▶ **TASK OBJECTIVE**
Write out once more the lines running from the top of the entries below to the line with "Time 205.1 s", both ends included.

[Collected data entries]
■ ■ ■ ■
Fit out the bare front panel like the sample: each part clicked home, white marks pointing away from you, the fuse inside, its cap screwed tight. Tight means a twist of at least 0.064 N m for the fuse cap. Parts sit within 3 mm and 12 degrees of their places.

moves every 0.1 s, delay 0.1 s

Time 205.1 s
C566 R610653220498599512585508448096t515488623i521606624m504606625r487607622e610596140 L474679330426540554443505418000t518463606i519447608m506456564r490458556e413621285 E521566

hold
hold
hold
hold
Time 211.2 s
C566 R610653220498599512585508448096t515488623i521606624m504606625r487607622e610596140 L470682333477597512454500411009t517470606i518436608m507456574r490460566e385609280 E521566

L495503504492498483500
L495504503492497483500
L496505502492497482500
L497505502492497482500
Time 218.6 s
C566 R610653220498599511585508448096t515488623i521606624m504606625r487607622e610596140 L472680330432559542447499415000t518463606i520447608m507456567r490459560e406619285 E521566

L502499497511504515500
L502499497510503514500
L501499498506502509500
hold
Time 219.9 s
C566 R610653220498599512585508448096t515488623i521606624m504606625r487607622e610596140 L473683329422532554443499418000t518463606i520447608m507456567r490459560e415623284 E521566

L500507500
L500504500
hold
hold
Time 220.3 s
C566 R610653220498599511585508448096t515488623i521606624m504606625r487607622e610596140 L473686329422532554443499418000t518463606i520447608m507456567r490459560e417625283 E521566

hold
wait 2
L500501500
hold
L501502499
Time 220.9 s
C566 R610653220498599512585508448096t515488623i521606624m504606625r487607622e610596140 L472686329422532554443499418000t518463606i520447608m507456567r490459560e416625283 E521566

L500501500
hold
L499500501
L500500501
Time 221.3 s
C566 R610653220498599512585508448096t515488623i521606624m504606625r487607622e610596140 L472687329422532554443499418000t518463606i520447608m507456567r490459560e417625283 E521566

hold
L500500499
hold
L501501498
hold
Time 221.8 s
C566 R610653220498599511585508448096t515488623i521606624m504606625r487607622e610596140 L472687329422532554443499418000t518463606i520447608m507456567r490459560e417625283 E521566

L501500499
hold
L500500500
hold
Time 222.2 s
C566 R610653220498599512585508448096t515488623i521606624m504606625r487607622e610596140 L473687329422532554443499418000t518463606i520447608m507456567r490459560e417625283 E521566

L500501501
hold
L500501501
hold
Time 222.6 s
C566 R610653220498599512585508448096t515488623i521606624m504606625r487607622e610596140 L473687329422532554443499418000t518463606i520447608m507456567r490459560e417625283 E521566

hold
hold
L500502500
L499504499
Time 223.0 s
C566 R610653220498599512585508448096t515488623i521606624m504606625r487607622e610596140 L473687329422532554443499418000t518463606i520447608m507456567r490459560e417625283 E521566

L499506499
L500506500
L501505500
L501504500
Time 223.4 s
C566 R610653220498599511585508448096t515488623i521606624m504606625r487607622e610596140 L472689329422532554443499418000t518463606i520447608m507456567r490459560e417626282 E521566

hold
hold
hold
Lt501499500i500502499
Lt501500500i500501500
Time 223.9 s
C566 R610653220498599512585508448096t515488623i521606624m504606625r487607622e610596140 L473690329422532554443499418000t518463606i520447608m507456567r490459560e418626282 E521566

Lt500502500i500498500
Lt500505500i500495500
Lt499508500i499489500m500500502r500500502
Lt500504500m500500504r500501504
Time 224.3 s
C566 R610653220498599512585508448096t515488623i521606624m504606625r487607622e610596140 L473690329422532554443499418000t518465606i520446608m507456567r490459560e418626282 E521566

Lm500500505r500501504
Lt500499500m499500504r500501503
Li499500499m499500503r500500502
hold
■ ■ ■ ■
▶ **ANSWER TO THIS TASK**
Fit out the bare front panel like the sample: each part clicked home, white marks pointing away from you, the fuse inside, its cap screwed tight. Tight means a twist of at least 0.064 N m for the fuse cap. Parts sit within 3 mm and 12 degrees of their places.

moves every 0.1 s, delay 0.1 s

Time 205.1 s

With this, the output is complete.